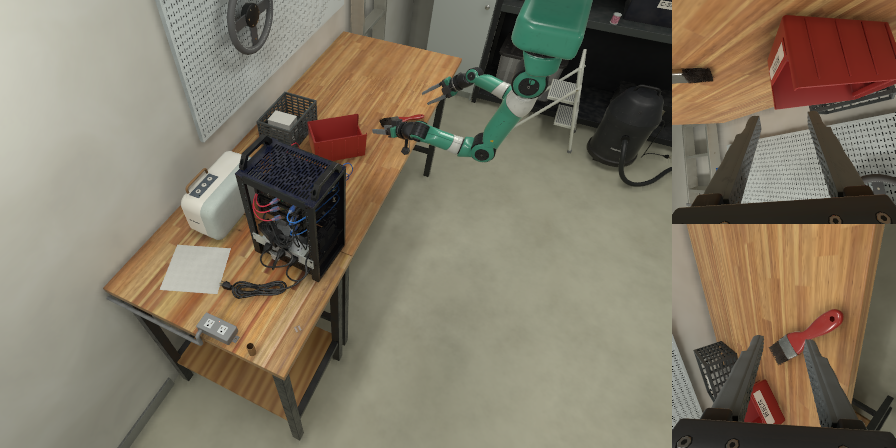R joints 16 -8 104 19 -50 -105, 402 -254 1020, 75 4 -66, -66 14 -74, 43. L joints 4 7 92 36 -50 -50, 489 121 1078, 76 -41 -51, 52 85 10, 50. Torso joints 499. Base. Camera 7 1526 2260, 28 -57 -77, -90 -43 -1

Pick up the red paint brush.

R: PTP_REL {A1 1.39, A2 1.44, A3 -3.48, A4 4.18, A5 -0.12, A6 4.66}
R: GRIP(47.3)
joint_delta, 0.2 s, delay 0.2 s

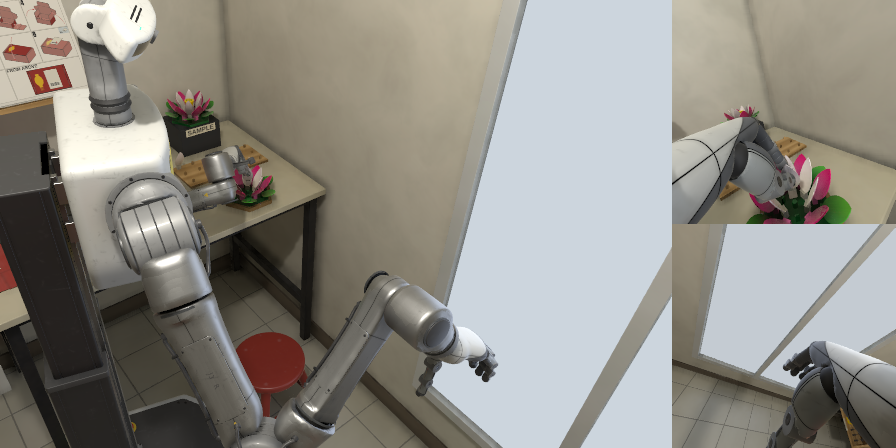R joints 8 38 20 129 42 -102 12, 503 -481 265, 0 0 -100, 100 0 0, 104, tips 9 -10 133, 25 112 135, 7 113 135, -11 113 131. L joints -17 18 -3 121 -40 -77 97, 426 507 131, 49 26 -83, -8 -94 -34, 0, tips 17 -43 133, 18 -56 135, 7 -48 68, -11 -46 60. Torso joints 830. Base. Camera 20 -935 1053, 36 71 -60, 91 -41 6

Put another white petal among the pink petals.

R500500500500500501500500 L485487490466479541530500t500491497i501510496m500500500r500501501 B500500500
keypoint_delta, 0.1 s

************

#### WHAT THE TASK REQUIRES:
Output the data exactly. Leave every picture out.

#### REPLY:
R joints 16 -8 104 19 -50 -105, 402 -254 1020, 75 4 -66, -66 14 -74, 43. L joints 4 7 92 36 -50 -50, 489 121 1078, 76 -41 -51, 52 85 10, 50. Torso joints 499. Base. Camera 7 1526 2260, 28 -57 -77, -90 -43 -1

Pick up the red paint brush.

R: PTP_REL {A1 1.39, A2 1.44, A3 -3.48, A4 4.18, A5 -0.12, A6 4.66}
R: GRIP(47.3)
joint_delta, 0.2 s, delay 0.2 s

R joints 8 38 20 129 42 -102 12, 503 -481 265, 0 0 -100, 100 0 0, 104, tips 9 -10 133, 25 112 135, 7 113 135, -11 113 131. L joints -17 18 -3 121 -40 -77 97, 426 507 131, 49 26 -83, -8 -94 -34, 0, tips 17 -43 133, 18 -56 135, 7 -48 68, -11 -46 60. Torso joints 830. Base. Camera 20 -935 1053, 36 71 -60, 91 -41 6

Put another white petal among the pink petals.

R500500500500500501500500 L485487490466479541530500t500491497i501510496m500500500r500501501 B500500500
keypoint_delta, 0.1 s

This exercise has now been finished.